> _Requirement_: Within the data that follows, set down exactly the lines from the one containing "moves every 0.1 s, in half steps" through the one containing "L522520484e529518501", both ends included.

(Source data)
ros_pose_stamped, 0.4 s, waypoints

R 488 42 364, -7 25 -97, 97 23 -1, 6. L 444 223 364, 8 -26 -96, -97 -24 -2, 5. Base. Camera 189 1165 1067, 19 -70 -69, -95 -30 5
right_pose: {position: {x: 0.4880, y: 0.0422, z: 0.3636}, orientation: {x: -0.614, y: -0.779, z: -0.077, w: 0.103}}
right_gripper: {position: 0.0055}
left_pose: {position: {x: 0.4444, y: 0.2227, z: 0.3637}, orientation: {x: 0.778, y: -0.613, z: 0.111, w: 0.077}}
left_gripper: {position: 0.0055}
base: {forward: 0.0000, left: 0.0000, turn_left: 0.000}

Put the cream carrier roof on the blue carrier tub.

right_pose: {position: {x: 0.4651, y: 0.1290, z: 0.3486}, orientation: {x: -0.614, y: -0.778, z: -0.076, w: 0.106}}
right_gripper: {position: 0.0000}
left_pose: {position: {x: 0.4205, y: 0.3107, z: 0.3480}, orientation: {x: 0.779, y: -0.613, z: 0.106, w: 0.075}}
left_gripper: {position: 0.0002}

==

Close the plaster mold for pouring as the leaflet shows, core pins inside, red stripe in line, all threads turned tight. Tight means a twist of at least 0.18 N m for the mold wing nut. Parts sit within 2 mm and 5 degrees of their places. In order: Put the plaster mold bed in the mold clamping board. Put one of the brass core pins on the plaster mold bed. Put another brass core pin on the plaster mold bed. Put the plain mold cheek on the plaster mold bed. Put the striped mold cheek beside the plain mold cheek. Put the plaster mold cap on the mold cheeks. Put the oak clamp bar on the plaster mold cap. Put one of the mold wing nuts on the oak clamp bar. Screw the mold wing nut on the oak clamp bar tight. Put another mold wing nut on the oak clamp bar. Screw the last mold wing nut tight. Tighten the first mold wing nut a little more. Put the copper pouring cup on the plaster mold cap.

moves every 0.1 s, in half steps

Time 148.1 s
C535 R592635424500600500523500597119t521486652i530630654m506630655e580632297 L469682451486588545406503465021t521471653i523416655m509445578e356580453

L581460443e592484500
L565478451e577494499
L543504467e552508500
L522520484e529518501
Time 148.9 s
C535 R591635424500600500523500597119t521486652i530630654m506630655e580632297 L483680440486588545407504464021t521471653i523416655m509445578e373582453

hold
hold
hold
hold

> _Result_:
moves every 0.1 s, in half steps

Time 148.1 s
C535 R592635424500600500523500597119t521486652i530630654m506630655e580632297 L469682451486588545406503465021t521471653i523416655m509445578e356580453

L581460443e592484500
L565478451e577494499
L543504467e552508500
L522520484e529518501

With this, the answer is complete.